President Biden has helped restore that trust and in the process well might have acquired some leverage to keep the Russians from committing an act of utter foolishness.

johnkanelis_92@hotmail.com

Biden needs an RFK

Who functions in the Joe Biden administration as the tough guy in international negotiations? Who can President Biden rely on to get the message delivered in clear and unambiguous terms that the United States means business when it threatens the other side with severe punishment if talks break down?

I refer to someone such as Robert F. Kennedy, who filled that role for his brother, President John F. Kennedy, during the October 1962 Cuban Missile Crisis.
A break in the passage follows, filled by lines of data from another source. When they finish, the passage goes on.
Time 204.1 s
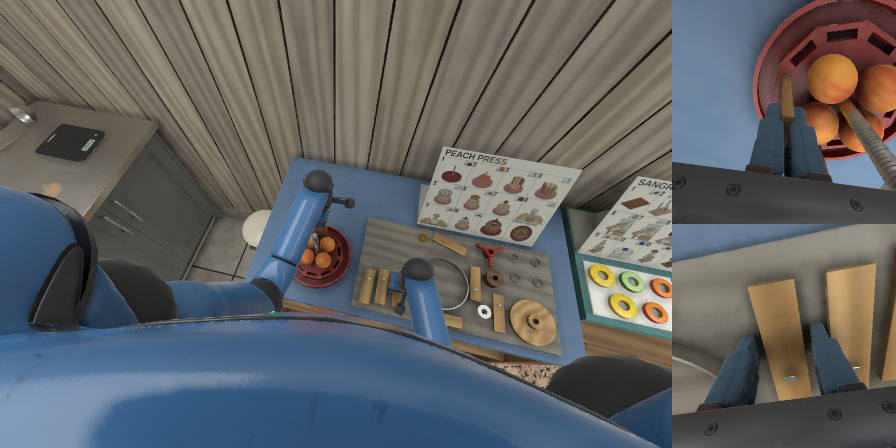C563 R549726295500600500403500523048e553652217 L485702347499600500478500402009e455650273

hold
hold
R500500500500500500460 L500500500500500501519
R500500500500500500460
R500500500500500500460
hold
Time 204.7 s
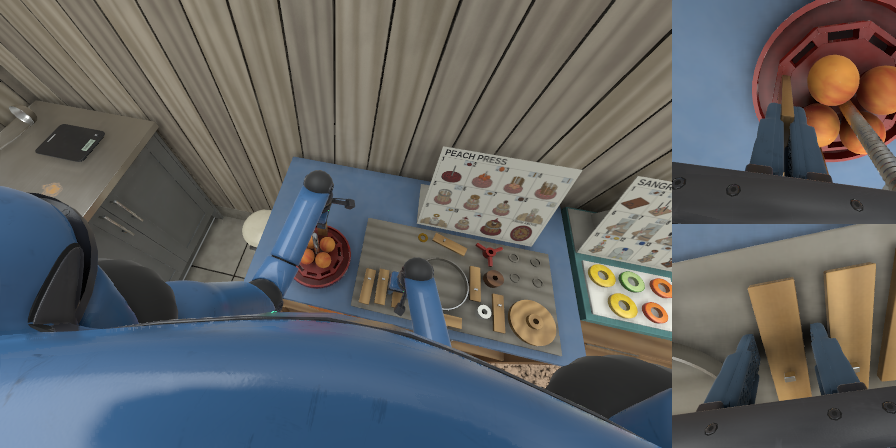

The situation today isn’t precisely identical, but to my eyes and ears it reminds me a bit of what transpired in 1962. Russian troops are massing on the Russian border with Ukraine. Russian thug Vladimir Putin is threatening to invade Ukraine if certain conditions are not met. President Biden is trying to talk Putin off the proverbial ledge.

In October 1962, the Soviet Union began assembling missile sites in Cuba. JFK got wind of it and set out to talk Soviet premier Nikita Khrushchev out of deploying the missiles that could hit U.S. cities. He ordered a blockade of Cuba, using U.S. Navy ships to turn back any vessels heading for Cuban ports. He then dispatched his brother, Attorney General Robert Kennedy, to negotiate with the USSR envoys at the United Nations.

RFK laid down the law: either dismantle the missile sites or face the mighty wrath of American military might. The Soviets backed down. We gave them some concessions, to be sure, such as taking down our own missile sites in Turkey. The point is that JFK had RFK to do his dirty work.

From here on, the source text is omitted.